What sales can learn from marketing

The goal of sales process mapping isn’t to make sales look just like the marketing team. 

The goal of sales process mapping isn’t to make sales look just like the marketing team. Instead, it’s to use technology and data to bring sales into maturity. 

By Zen Newman, Marketing Analyst at PipelineDeals

 Turning your sales process into a reliable generator of revenue is key to growing a business. 

Although both sales and marketing focus on growing the business, they are regarded as two very different beasts. Both teams collaborate to move prospects from the first contact to purchasing. In spite of this collaboration, sales and marketing come at the challenge of business growth from very different perspectives bringing with them unique skills and approaches. The reality is that both views are necessary to make a business grow. Creating a sales and marketing culture around more closely aligned skills and experience can create a more efficient demand generation engine with powerful implications for business performance.

Traditionally, marketing has been tasked with the upper funnel and sales with the lower funnel. While sales often talks about the sales pipeline as a concept, marketing is more adept at applying a consistent structure to the process of moving prospects forward towards the sale. Part of this is because the process of negotiating a sale is inherently more variable than driving traffic to marketing assets. The second, and more controllable, reason is that marketing is increasingly dominated by a data-centric approach to building process. This approach means that marketing teams tend to look at what steps clients take as they move through the process and how optimizing each step effects the outcome.

The sales profession is becoming exposed increasingly to automation technology and a greater focus on sales enablement. These added resources are creating fantastic opportunities to bring a similar data and process-oriented approach to the lower sections of a company’s sales funnel. There’s a number of benefits to a process-oriented sales strategy and, unsurprisingly, a few challenges as well.

Sales teams that rely on sales automation tools and a well-mapped customer journey have a lot of the guesswork removed from the process. They can efficiently target more leads and drill down on the ones that respond with regulated follow-up and relevant messaging. By standardizing the sales process, sales teams can gain a clear picture of what actions customers are engaging with the most and how many drop off at each step of the pipeline. Armed with data like this, salespeople and managers have the information they need to create rigorous forecasts. Reliable quantitative data is the bread and butter of marketing and should be the basis for optimizing each step of the sales process.

 Today, sales relies on a host of technologies to help develop client relationships. 

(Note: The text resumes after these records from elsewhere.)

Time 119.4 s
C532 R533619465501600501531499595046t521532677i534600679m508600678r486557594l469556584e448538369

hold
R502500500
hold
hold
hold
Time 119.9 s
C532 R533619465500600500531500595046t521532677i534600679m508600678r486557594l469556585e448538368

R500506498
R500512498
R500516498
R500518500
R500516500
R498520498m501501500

Taking this approach to the sales team is not without its challenges. Many sales organizations are rooted in a lone-wolf, dead-reckoning approach to the sales process. Sales people are turned loose to find what works for them with minimal outside interference. Salespeople in this sort of environment will frequently resist what they see as outside interference in their sales process, and with reason. The process of mapping the customer experience should be a collaborative effort drawing equally from the on the ground experience of top performing reps and the structural experience of the marketing team.

In addition to cultural challenges to sales process mapping, a significant difference between marketing and sales is the volume passing through the sales funnel. In marketing, when you’re trying to test the difference between two versions of a landing page, reaching a statistically significant sample size can be relatively straight-forward. In sales, by contrast, it might never be possible to achieve a significant sample within a realistic time frame. For that reason, it becomes necessary to take more qualitative data into account. Because of the difference in volume, sales managers need to stay in tune with how sales people are engaging customers to use every available piece of information about how changes to the sales process are impacting the customer experience.

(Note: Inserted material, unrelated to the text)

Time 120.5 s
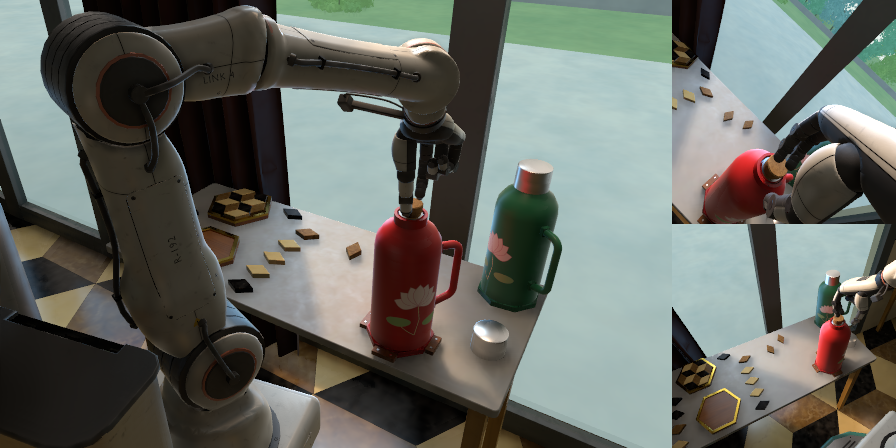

The goal of sales process mapping isn’t to make sales look just like the marketing team. Instead, it’s to use technology and data to bring sales into maturity. For sales, growing up means developing a well-defined process that meshes together human and technological assets to engage customers. By utilizing technology across the entire sales pipeline, data can be aggregated to forecast sales results and optimize the sales process. The ultimate goal is that if your team changes X, to have a realistic expectation of what Y will be, where X is your sales process, and Y is the acquisition of customers. With a mature sales pipeline, sales teams can reach the level of precision demanded by the modern market.